Разумеется, возвращение в Грантем было грустным. Надо было найти какую-то отдушину, которая позволяла бы ее мыслям витать подальше от бакалейной лавки и запахов провианта. Прежде всего этой отдушиной станет поэзия, которой Маргарет, по ее признанию, увлеклась довольно рано. Разумеется, поэмы и стихи, которые она ценит, весьма невинны и окрашены суровым чувством долга и превосходства, коими отмечено стихотворение Лонгфелло, предваряющее эту книгу как эпиграф. Примерно те же чувства выражены и в стихотворении Киплинга «Стипендиаты», где красной нитью проходит мысль о том, что «они побывали далеко и многому научились, и многое из того, чему научились, охотно бы забыли, но теперь они вернулись, и мир, обязанный им многим, многое им должен».

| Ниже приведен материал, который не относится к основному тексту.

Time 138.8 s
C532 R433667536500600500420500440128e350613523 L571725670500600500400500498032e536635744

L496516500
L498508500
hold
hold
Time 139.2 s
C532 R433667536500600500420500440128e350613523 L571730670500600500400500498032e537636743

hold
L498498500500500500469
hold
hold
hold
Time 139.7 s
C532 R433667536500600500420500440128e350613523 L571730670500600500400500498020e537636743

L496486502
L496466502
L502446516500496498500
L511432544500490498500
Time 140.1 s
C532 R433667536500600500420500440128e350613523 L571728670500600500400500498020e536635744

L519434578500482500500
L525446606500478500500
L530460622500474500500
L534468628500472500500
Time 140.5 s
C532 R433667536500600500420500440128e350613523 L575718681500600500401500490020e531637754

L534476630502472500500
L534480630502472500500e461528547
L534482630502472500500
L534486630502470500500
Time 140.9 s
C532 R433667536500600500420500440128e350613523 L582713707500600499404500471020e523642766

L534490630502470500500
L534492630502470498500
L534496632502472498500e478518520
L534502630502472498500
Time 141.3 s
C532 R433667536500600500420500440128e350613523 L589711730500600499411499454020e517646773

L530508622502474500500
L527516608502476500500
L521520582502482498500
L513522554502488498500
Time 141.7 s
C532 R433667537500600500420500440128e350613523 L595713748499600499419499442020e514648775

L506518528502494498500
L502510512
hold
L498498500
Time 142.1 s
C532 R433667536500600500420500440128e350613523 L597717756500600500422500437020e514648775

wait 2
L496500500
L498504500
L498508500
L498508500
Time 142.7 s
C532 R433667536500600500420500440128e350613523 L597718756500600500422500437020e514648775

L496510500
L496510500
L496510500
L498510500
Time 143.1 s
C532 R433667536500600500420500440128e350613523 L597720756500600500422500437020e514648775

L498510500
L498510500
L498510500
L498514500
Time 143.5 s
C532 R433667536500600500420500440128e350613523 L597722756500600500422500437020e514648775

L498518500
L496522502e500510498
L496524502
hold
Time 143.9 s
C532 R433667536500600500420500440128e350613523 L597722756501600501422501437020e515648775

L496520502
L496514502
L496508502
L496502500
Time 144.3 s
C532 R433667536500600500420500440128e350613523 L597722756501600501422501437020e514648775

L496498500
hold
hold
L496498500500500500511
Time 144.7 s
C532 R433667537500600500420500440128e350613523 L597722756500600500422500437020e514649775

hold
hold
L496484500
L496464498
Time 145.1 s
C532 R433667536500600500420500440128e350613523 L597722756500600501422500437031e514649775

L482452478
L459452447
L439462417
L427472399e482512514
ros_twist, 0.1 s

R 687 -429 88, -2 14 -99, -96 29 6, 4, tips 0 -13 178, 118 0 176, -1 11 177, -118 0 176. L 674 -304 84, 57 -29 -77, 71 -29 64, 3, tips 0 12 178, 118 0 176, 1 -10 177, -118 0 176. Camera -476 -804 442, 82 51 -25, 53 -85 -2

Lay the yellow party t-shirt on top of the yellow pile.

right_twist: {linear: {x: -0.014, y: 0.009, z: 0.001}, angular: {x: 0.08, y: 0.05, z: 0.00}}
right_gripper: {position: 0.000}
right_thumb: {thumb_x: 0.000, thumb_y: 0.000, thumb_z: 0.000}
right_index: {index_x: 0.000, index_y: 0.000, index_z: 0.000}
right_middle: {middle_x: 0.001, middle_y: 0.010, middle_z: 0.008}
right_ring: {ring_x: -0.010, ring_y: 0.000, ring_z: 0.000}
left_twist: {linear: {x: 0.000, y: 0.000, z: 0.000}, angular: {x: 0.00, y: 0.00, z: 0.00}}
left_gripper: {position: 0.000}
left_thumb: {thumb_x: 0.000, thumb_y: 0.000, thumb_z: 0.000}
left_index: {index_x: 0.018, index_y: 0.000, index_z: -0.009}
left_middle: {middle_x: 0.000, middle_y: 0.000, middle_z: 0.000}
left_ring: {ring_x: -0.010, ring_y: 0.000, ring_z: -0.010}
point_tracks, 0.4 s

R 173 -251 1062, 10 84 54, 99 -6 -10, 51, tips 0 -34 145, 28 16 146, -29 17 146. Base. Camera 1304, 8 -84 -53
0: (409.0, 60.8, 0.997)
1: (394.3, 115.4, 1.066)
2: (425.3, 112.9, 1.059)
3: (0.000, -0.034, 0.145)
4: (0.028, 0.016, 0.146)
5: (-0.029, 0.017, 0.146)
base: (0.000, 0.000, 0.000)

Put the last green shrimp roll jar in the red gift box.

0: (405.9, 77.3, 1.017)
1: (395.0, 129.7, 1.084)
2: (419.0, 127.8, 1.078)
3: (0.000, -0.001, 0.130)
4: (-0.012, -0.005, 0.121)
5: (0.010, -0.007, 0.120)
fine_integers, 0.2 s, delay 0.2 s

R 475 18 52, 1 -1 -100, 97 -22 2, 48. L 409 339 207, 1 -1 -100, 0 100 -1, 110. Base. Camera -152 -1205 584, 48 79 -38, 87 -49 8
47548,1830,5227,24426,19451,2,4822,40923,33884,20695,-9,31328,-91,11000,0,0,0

Маргарет сохранит большую любовь к поэзии. Под рукой у нее всегда будет антология «Оксфордская книга английской поэзии», из которой она знала наизусть множество отрывков и часто использовала их в своих речах.
В конце 1930-х годов в Грантем проникло кино, и именно оно скрасило жизнь Маргарет. Несмотря на то, что ее родители довольно холодно и даже настороженно относились к фильмам, окрашенным «розовой водой», Маргарет создала себе воображаемый мир, чуть менее холодный, чуть более гламурный, чем тот, что окружал ее в реальной жизни. «Я стала пленницей романтического мира Голливуда», — вспоминает она. За девять пенсов она любила погружаться в полумрак кинозала, смотреть выпуски новостей перед тем, как ее захватит художественный фильм, выбор коего всегда должен был быть одобрен ее родителями: «Четыре белых пера», превозносивший приключения в период колониальных войн; «Красный первоцвет», навсегда излечивший Маргарет от колдовских чар Великой французской революции, по поводу которой, кстати, у нее изначально не было особых иллюзий; «Мистер Смит в сенате», окончательно убедивший ее в том, что политика — дело серьезное; «Ниночка», в котором она с радостью наблюдала за тем, как божественная Грета Гарбо высмеивала большевиков. В особенности же она любила фильм «Унесенные ветром», считала его самым лучшим фильмом в истории кино, восхищаясь очаровательным легкомыслием Вивьен Ли и колдовской улыбкой Кларка Гейбла.